Information Architecture Still Matters: How to Organize Digital Spaces

RegularJoe (Sokohl)
Coforma
Published in
6 min readDec 9, 2021

Information gets architected, whether you decide to do so or not.

A diagram of circuits with a red filter overlaid. On top of that is the title “Information Architecture”

A few years back, my wife and I wanted to clean our utterly disarrayed basement. Years of accumulated stuff had randomly accreted into piles and boxes and areas that, perhaps, one day we’d tackle. After buying my third set of pruning shears, we realized we needed some organization.

Fortunately, we discovered that our neighbor was a professional organizer devoted to organizing people’s houses. She helped us sort through 30 years of detritus and rearrange it neatly so that we could both see and access our belongings more efficiently. The principles she showed us proved deceptively simple:

  • Put like with like.
  • Decide what to keep versus what to trash or donate.
  • Label and store items based on how you live.

Her succinct process of physical organization reminded me what information architecture, or IA, truly is: a method of organizing and classifying digital stuff so people can find and use it. It provides the basis for wayfinding (“Where am I?”) and findability​. It delineates the blueprints for information display, retrieval, and use (“Where does this stuff go?”).​ And it maps information to help users understand place, relationships, and possibilities.​

IA Makes Sense of Space

Similar to my basement, digital places can confuse people, especially as they move between areas no longer clearly divided as “digital” or “physical.” For example, a physically printed QR code on a smart plug enables a person to make that plug work…and also then to find instructions on setting that plug up in their mobile phone. As Paola Antonelli writes, “We live today not in the digital, not in the physical, but in the kind of minestrone that our mind makes of the two.” Using an IA approach helps people make sense of the spaces they maneuver through.
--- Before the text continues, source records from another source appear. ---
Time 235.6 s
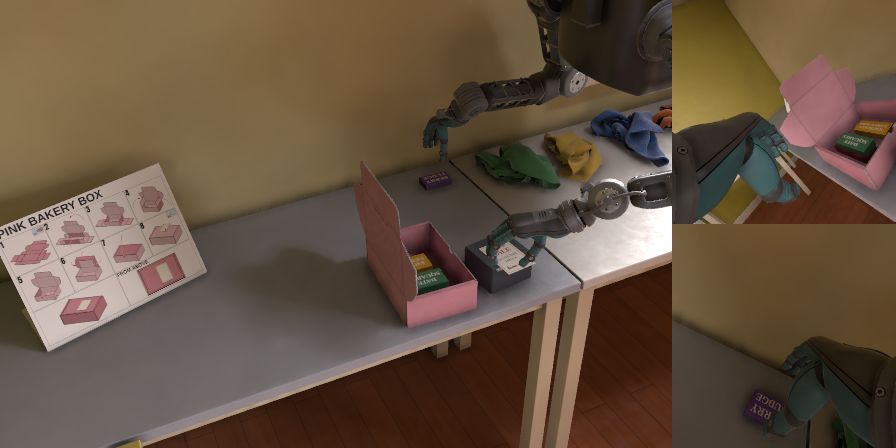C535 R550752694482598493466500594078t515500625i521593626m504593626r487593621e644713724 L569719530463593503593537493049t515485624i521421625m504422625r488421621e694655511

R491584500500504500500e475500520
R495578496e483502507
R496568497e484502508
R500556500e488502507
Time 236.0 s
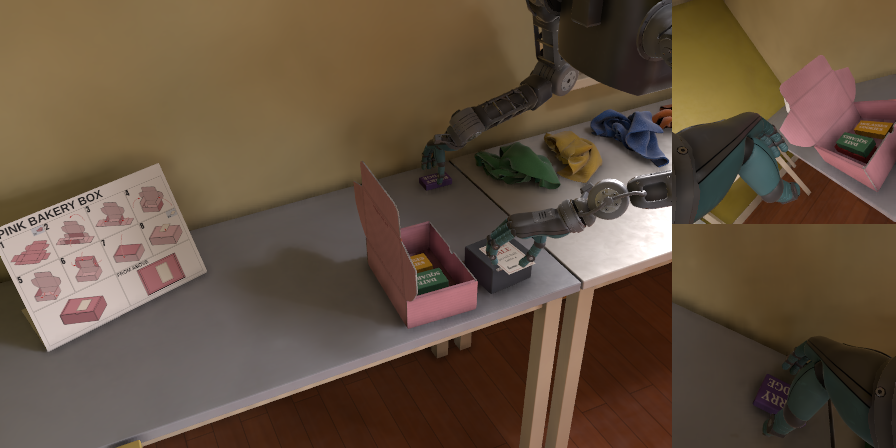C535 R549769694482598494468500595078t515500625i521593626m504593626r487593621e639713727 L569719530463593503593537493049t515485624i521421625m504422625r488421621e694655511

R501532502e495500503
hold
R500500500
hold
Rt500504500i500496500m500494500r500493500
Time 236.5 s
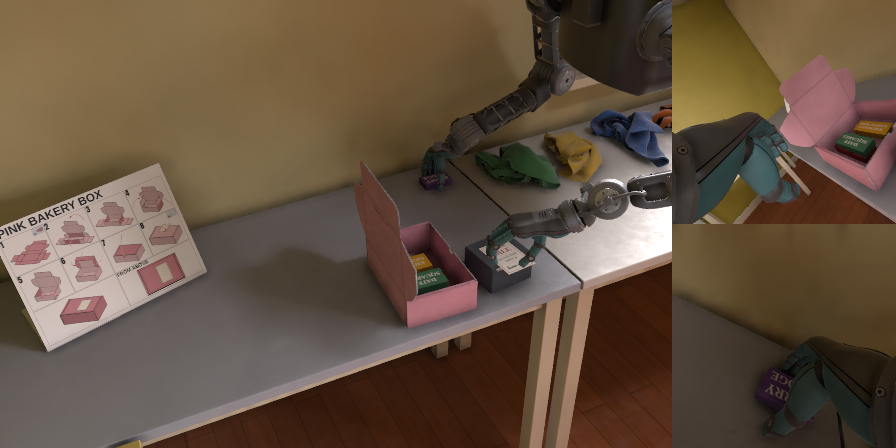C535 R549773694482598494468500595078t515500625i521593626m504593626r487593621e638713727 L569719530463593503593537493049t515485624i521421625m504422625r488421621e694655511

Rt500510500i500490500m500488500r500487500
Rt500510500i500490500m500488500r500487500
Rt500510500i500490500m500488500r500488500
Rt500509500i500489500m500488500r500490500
While IA has existed as a field for well over 20 years, lately it’s taken a back seat to other aspects of user experience (UX) — such as user interface (UI), content strategy, and interaction design (IxD). However, we miss a critical meaning-making moment in product design when we forget how important IA continues to be. Too often teams focus on what something looks like or how something functions without intentionally deciding how it’s organized.

Building a Foundation for Good IA

Like other aspects of UX, IA starts with understanding the user and their context: What are their behaviors, what are their goals, and how does a sense of information help them achieve those goals.

Conducting User Research

To understand how people use information, we observe their behavior, both in seeking information as well as using and storing it. Research from Marcia Bates and others showed us that people engage with information similar to how humans have engaged with their environment for eons.

Information berrypicking” illustrates how a person goes from one information repository to another in search of information that helps them form a sense of meaning or place. Peter Pirolli and Stuart Card extended Bates’ metaphor into “information foraging,” indicating that people look for those areas of information that pose potential value.

Humans are informavores who look for an “information scent.” It indicates how likely their information pathway might reveal nuggets of valuable items.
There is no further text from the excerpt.